Se Antonello si occupa e preoccupa di continuare a far accendere le luci di San Siro anche tra cinque anni, seppur con una luce differente, lavorando dunque su un progetto a lungo termine, è compito di Marotta tornare a riaccenderle nell'immediato. È prerogativa dell'ad Area Sport infatti pensare al progetto tecnico-sportivo, ascrivibile sì ad una progettualità a lungo termine ma con applicazione nel breve, per non dire nell'istantaneo. Non è un caso di fatto la scelta di riportare a Milano Romelu Lukaku, l'uomo tecnicamente perfetto per tentare l'assalto immediato alla seconda stella sfuggita quest'anno. Riprendersi lo scettro d'Italia praticamente subito detronizzando i cugini, ora a parità di scudetti, è l'obiettivo numero uno dell'Inter che con i giusti accorgimenti del caso potrà alzare anche l'asticella di competitività europea. Se lo scorso anno Simone Inzaghi riuscì nell'impresa di raggiungere gli ottavi di Champions dopo ben dieci anni, la pretesa per la stagione a venire sarà maggiore, specie se oltre a Lukaku dovesse arrivare anche quella tanto attesa Joya. Sull'argentino l'Inter non molla pur dovendo rallentare le tempistiche: prima le uscite e va da sé che un parco attaccanti ad oggi già parecchio affollato va prima sfoltito. Senza fretta né ansia i nerazzurri confidano nell'ottimo rapporto che lega l'ex Juve a Marotta e si procede a passettini e con serenità.

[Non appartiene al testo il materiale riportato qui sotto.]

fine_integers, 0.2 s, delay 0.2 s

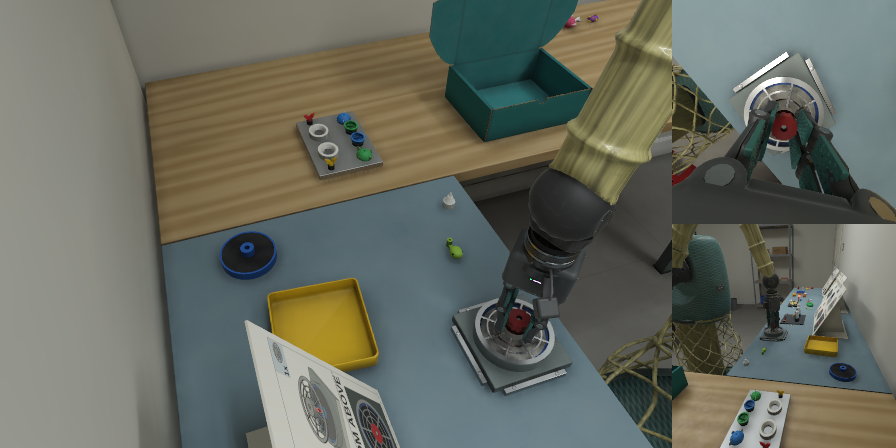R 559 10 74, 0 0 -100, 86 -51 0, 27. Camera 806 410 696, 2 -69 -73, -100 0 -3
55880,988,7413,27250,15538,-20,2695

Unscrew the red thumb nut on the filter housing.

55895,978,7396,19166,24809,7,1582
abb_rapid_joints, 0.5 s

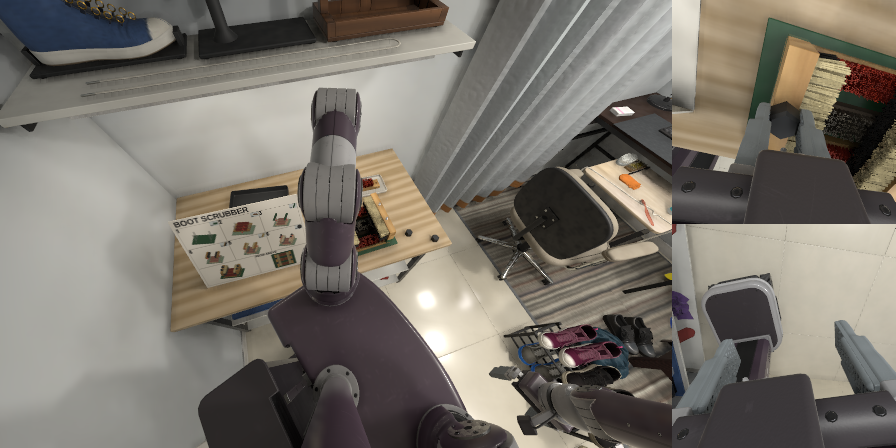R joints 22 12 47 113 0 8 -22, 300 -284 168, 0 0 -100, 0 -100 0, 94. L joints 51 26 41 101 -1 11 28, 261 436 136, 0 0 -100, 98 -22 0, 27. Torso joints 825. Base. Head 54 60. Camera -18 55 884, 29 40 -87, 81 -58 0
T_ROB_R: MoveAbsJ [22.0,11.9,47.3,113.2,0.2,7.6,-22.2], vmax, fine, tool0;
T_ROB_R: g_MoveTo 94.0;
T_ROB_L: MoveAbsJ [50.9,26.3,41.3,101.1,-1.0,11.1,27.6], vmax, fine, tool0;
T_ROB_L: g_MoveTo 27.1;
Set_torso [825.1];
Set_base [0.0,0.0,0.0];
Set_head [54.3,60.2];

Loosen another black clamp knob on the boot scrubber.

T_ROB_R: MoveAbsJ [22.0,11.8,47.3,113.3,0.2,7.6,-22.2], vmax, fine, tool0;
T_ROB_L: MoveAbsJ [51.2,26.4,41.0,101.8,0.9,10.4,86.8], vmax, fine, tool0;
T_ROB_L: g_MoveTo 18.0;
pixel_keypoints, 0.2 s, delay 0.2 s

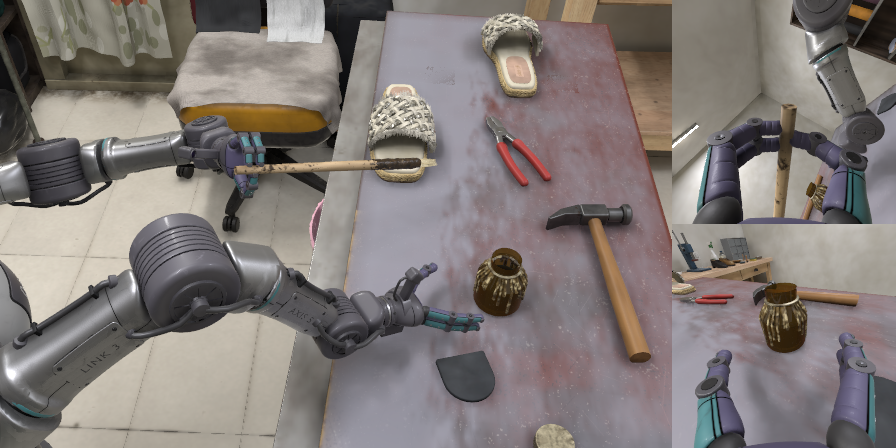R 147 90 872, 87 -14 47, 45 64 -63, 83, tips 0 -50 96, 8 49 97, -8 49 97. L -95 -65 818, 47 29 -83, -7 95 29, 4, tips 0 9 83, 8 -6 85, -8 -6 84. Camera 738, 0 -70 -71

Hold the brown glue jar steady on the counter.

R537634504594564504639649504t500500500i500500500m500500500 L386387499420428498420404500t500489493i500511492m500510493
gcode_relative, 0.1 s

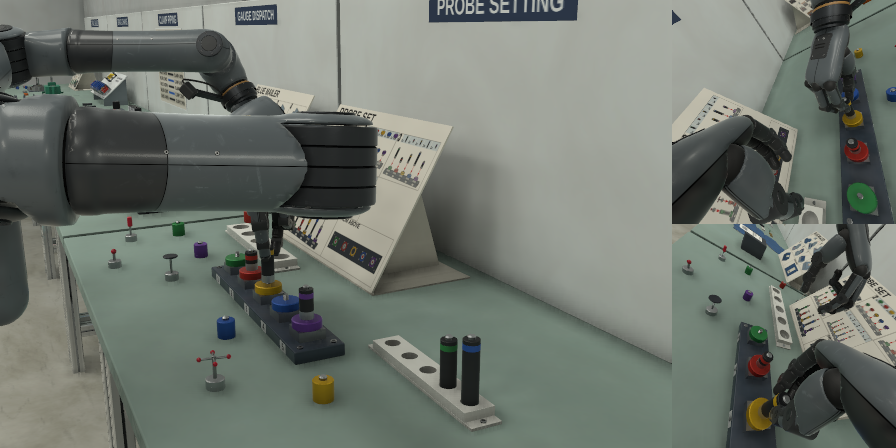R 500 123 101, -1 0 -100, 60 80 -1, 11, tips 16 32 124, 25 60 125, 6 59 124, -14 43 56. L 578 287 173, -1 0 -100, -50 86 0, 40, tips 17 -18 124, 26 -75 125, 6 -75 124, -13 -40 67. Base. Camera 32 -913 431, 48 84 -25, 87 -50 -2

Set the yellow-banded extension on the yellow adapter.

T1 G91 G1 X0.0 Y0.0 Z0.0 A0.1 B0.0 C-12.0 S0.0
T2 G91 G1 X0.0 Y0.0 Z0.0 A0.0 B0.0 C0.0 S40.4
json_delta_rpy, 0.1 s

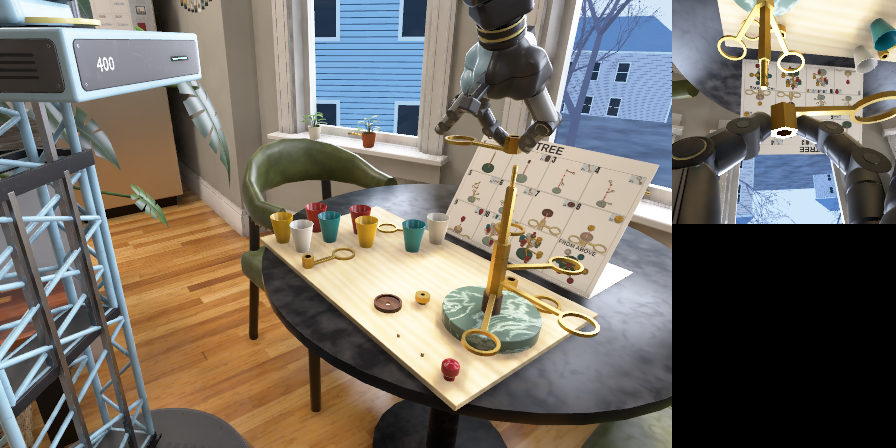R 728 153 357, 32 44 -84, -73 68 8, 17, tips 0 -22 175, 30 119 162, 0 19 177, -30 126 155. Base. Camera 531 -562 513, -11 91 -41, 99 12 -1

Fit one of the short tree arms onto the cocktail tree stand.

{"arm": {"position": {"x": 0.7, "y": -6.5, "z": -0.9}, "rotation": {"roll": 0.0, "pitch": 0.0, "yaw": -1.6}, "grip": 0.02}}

Da Viale della Liberazione infatti trapela quella sensazione di certezza (se non assoluta, quasi) in merito alla questione Dybala, che ad ogni modo, insieme a Lukaku, non sarebbe l'unica stellina da aggiungere alla rosa di Inzaghi.
Ad ogni entrata deve prima corrispondere un'uscita (o quasi), e se Lukaku e Dybala arrivano a potenziare i vice-campioni d'Italia con qualità, fisico, tecnica, centimetri, sostanza e chi ne ha più ne metta..., altrettanto vero è che qualche partenza sarà necessaria e quasi certamente almeno una sarà parecchio dolorosa. L'indiziato numero uno a partire è, detto e ridetto, Milan Skriniar, e se a partire dovesse essere proprio lo slovacco, una cosa è certa: una parte del cuore di San Siro si spegnerebbe senz'altro. Ma tant'è e difficilmente si riuscirà a percorrere una strada alternativa, almeno così sembra al momento e in caso del quotato epilogo, con il 37 che ricalca le orme di Achraf Hakimi, Marotta non mancherà certo alla sua promessa di restare competitivi sotto ogni fronte perché, che sia sotto l'accezione letterale o metaforica, l'obiettivo è chiaro ed evidente: luci a San Siro se ne accenderanno ancora.